Futures traders have been unwinding some large bullish bets on Treasury bonds, adding to the recent upward pressure on US yields after a surprisingly strong jobs report last week.

Traders had built up substantial long positions in Treasury markets ahead of Thursday’s payrolls data, anticipating that a weak reading would bolster the case for lower rates.

But since those expectations were quickly confounded, the amount of risk held by futures traders — the open interest — has fallen rapidly over the past couple of sessions. The de-leveraging is putting a profit squeeze on Treasury bulls, with changes concentrated in futures tied to 5- and 10-year notes.

On Thursday, approximately $5 million per basis point of risk was liquidated on contracts tied to the 10-year note. This is roughly equivalent to traders offloading $7 billion of the 10-year Treasuries.

The market came under pressure again Tuesday, as demand for long-term sovereign debt across the globe waned amid concerns that governments are becoming overly reliant on long-dated bonds.

Big Liquidations Seen in US 10-Year Note Futures After Payrolls

“The strong NFP print drove the market to cut expectations of a July rate cut to zero with cheapening driven by long liquidation as recent longs came under pressure,” Citi strategist David Bieber wrote in a note.

He added, though, that tactical positioning in Treasuries “still remains extended long” with recent bullish bets now in the red. Data released Monday by the Commodity Futures Trading Commission showed a big jump in bullish positioning among asset managers in both 5- and 10-year note futures, which now sit at record-long levels.

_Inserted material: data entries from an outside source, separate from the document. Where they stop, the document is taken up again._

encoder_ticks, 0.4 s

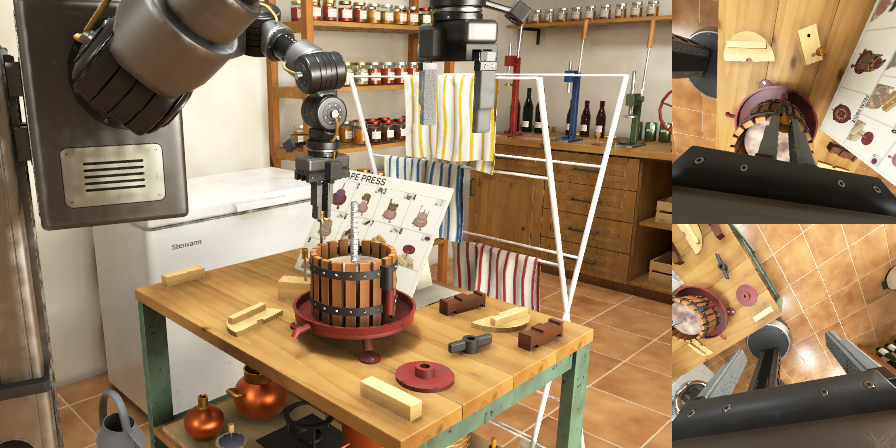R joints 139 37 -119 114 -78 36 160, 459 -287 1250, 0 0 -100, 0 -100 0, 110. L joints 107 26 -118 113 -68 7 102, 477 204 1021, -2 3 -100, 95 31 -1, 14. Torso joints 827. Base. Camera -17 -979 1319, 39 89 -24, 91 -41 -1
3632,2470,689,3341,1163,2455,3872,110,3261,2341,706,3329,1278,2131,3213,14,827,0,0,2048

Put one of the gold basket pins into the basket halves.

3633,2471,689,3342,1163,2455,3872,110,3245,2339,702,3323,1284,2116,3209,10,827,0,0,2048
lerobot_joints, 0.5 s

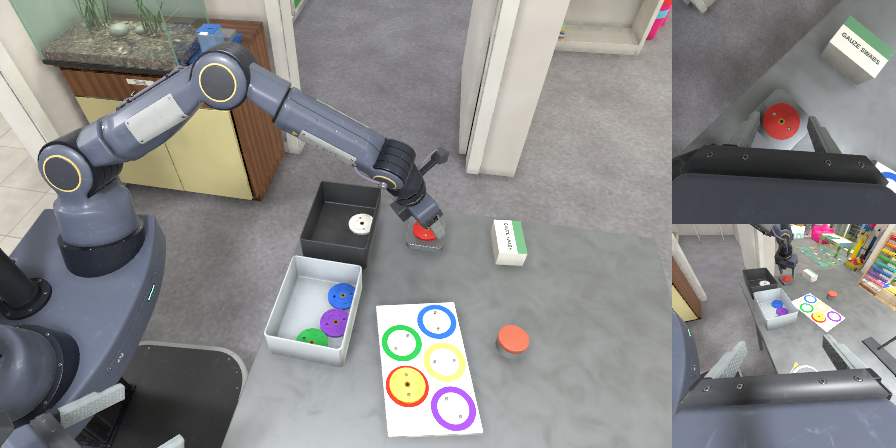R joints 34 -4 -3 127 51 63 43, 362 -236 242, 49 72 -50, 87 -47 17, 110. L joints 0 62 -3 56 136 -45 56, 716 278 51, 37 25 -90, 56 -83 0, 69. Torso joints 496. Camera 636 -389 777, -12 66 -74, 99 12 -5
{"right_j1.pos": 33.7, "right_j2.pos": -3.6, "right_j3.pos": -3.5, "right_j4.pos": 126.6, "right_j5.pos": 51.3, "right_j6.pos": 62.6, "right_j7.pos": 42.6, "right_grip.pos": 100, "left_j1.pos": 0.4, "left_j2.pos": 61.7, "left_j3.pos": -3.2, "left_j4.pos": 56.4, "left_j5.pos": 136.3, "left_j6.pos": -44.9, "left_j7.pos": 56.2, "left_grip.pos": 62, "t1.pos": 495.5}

Asset Managers 5-, 10-Year Net US Futures Longs Hit Records: CFTC

The upcoming sales of $39 billion in 10-year notes and $22 billion of 30-year bonds on Wednesday and Thursday have the potential to further squeeze Treasury bulls concentrated in long-duration bets, especially if there are any signs of weak demand. Tuesday’s $58 billion 3-year note sale saw a solid reception.